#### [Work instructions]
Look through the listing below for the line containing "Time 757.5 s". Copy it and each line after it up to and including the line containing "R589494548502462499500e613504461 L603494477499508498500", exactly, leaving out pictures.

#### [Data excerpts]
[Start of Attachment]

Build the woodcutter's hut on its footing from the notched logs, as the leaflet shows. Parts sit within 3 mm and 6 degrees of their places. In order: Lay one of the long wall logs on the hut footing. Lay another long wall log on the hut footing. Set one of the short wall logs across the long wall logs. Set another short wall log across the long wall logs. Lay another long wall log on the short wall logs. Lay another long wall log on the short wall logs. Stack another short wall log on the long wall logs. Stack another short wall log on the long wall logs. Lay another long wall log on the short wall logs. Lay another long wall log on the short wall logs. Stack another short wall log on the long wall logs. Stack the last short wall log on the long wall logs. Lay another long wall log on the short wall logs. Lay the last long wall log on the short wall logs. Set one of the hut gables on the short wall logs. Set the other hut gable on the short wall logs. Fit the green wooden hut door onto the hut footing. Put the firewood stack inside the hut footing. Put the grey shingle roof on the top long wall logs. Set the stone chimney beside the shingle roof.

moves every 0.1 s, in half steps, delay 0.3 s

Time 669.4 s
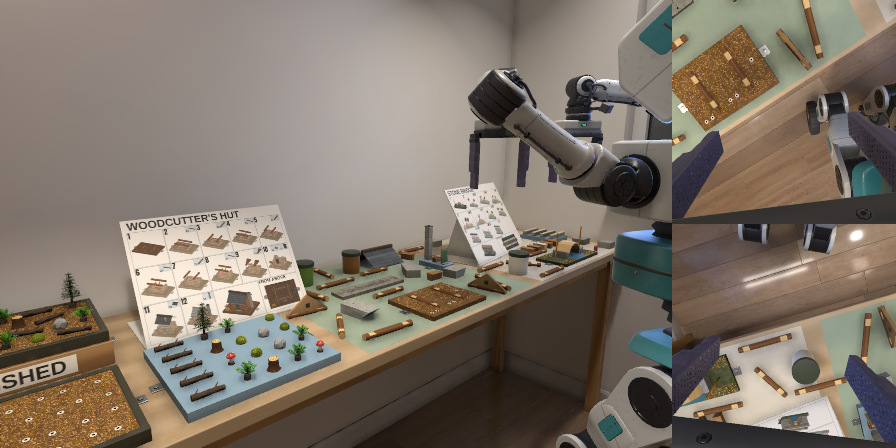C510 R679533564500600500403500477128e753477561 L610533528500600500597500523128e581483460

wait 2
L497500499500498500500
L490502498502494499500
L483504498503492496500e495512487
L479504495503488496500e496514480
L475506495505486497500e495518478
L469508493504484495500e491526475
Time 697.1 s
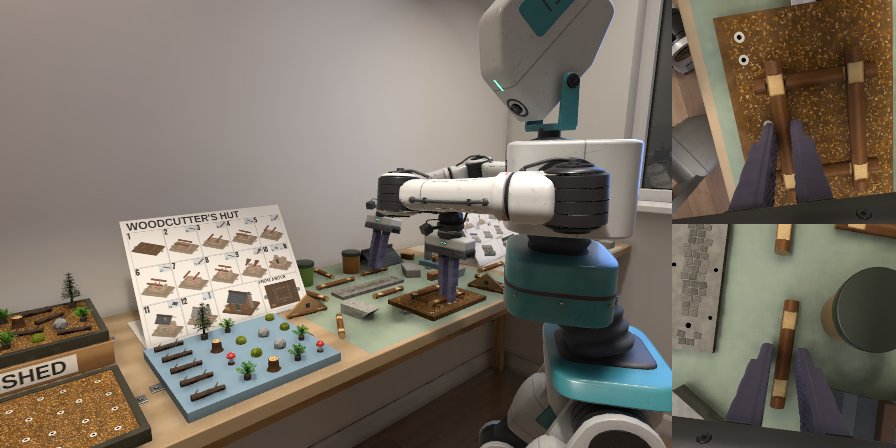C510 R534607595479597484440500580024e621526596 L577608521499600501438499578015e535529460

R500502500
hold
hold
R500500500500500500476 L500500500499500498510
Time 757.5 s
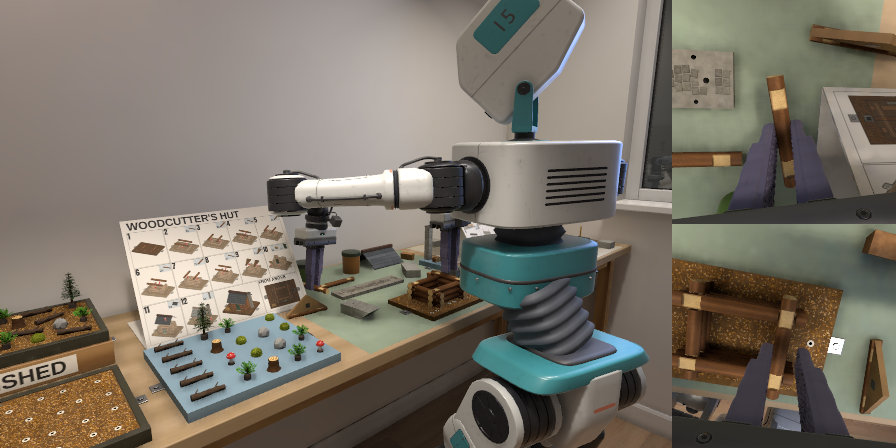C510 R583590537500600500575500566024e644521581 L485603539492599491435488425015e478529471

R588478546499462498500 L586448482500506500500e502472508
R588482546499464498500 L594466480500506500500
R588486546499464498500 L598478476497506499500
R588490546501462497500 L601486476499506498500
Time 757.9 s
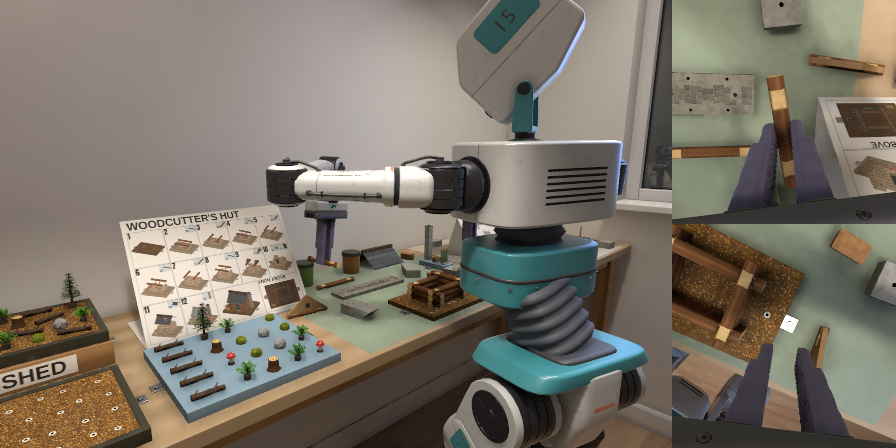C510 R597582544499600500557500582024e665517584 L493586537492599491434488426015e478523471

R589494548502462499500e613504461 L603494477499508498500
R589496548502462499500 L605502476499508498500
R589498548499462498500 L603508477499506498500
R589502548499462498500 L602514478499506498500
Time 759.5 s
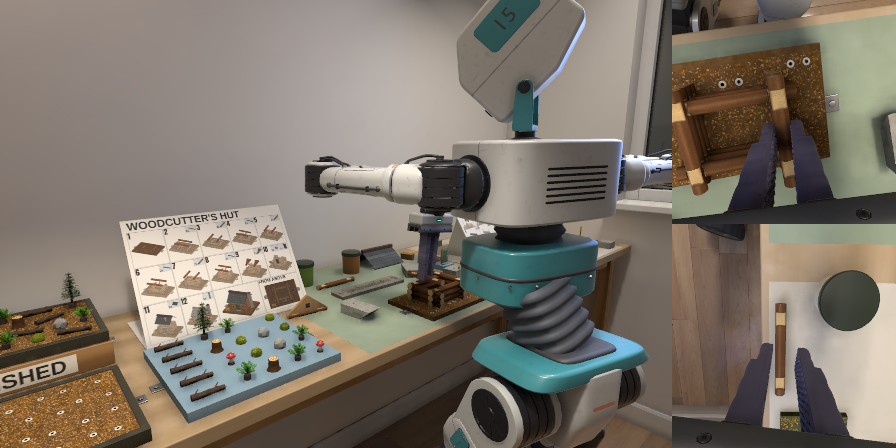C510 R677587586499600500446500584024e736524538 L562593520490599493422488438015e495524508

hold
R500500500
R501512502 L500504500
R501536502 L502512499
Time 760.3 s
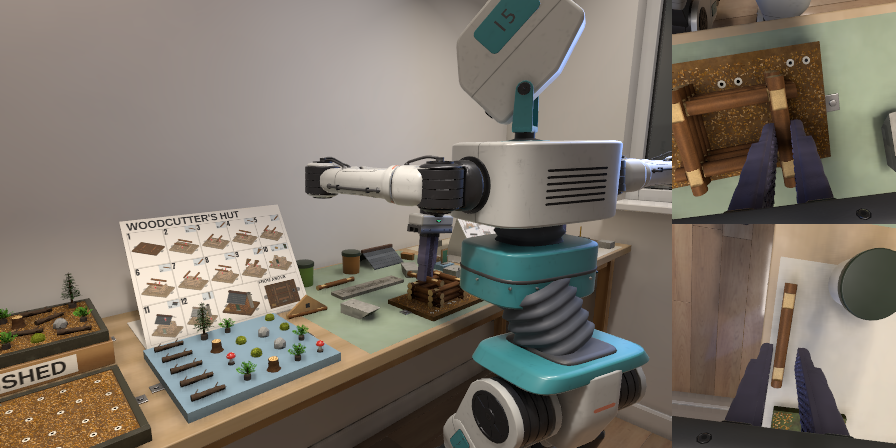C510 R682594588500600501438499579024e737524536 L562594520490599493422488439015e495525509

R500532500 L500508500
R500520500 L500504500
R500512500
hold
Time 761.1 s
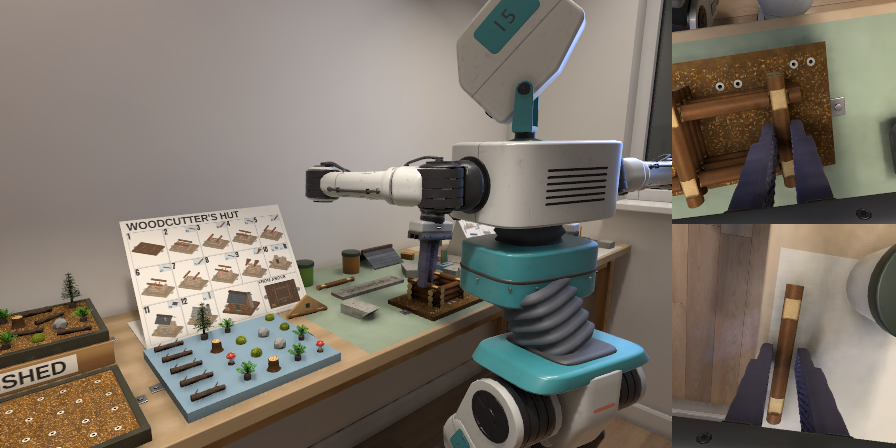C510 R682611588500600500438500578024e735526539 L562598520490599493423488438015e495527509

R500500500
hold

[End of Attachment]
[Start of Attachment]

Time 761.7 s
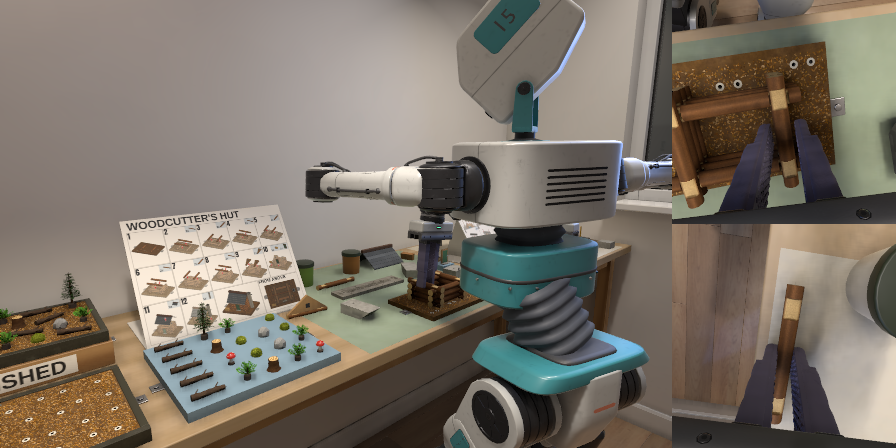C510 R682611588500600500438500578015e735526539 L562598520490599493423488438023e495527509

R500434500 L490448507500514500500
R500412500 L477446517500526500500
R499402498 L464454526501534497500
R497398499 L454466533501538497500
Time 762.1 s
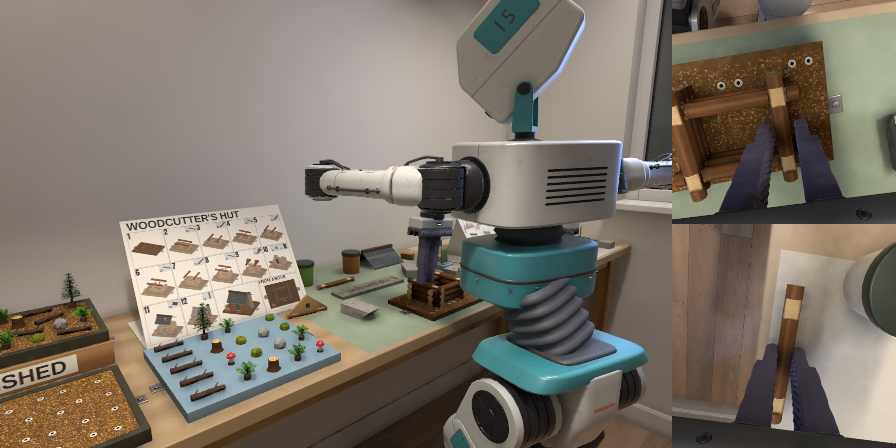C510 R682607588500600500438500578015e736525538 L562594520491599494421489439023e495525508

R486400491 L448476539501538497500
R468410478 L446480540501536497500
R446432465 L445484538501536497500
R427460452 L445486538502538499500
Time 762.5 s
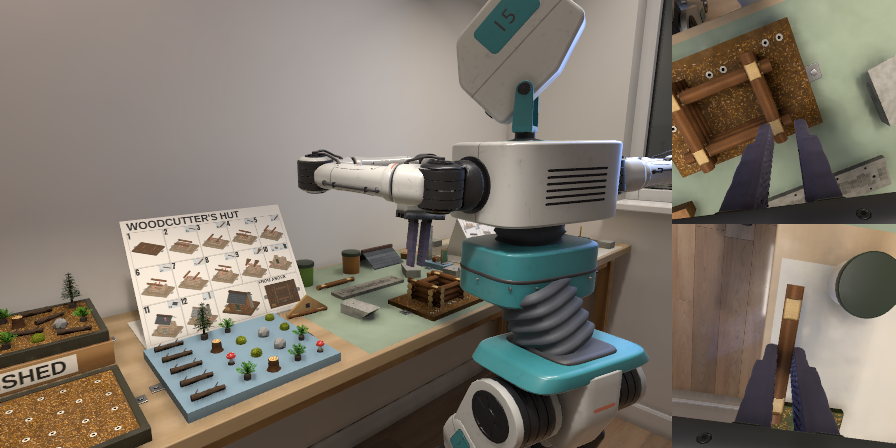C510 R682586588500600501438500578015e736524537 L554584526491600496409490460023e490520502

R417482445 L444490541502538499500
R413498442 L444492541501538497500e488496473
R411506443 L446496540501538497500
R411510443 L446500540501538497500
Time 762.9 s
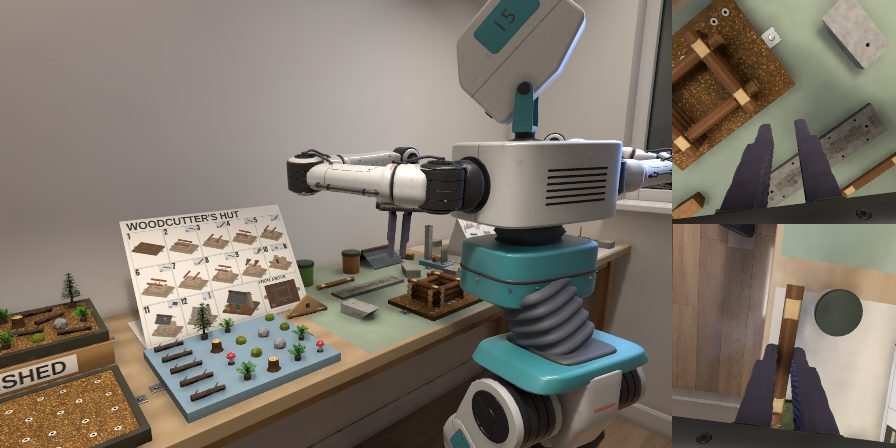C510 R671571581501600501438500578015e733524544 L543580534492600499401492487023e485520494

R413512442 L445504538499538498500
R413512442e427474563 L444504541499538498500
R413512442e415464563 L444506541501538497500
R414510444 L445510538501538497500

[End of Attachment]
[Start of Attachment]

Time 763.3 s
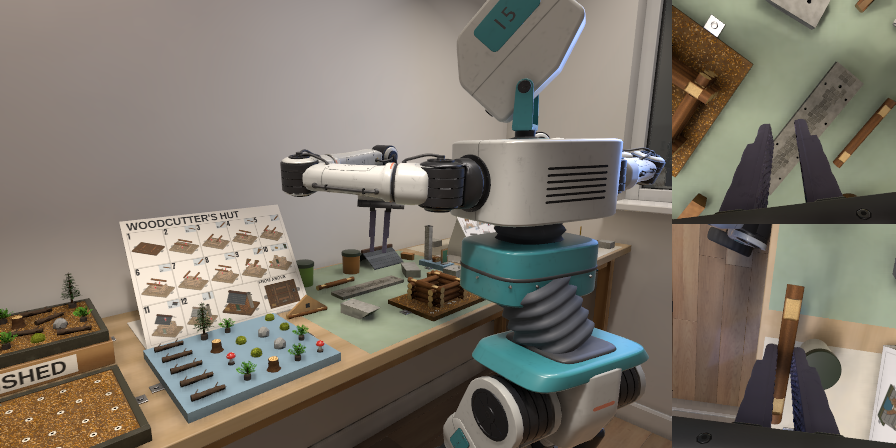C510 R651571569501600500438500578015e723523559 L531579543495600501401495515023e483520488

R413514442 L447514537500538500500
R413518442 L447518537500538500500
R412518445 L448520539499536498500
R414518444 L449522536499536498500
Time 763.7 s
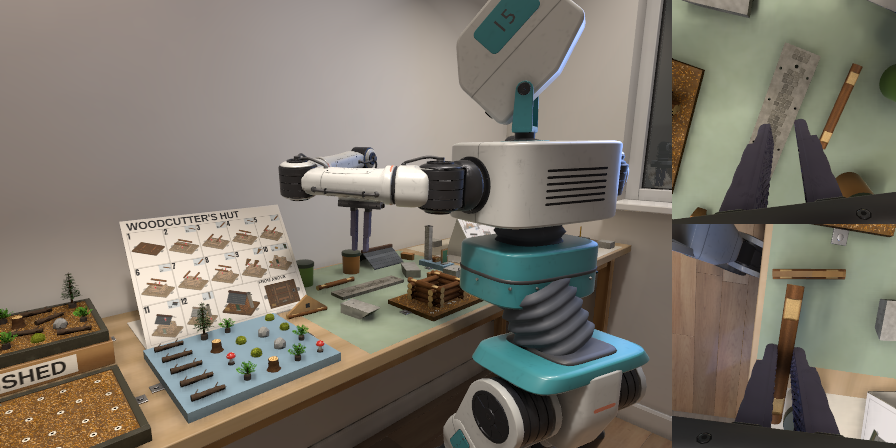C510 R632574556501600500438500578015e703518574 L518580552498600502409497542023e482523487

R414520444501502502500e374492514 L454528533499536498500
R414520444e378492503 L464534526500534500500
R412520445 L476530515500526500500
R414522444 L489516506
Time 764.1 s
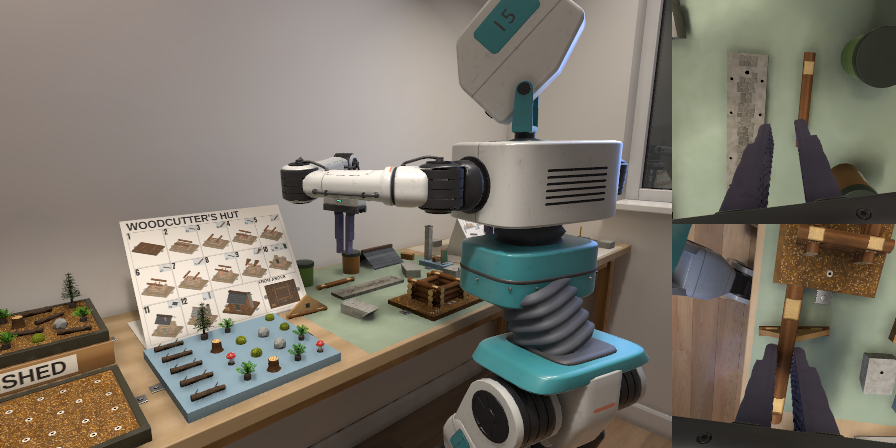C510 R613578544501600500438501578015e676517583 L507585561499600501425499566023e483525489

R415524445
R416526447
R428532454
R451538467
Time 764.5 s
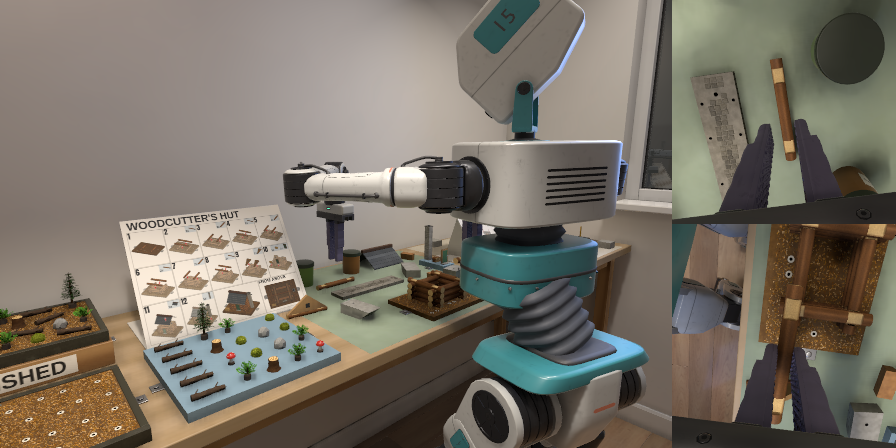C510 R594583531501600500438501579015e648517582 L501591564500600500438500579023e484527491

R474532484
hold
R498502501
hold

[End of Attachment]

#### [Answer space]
Time 757.5 s
C510 R583590537500600500575500566024e644521581 L485603539492599491435488425015e478529471

R588478546499462498500 L586448482500506500500e502472508
R588482546499464498500 L594466480500506500500
R588486546499464498500 L598478476497506499500
R588490546501462497500 L601486476499506498500
Time 757.9 s
C510 R597582544499600500557500582024e665517584 L493586537492599491434488426015e478523471

R589494548502462499500e613504461 L603494477499508498500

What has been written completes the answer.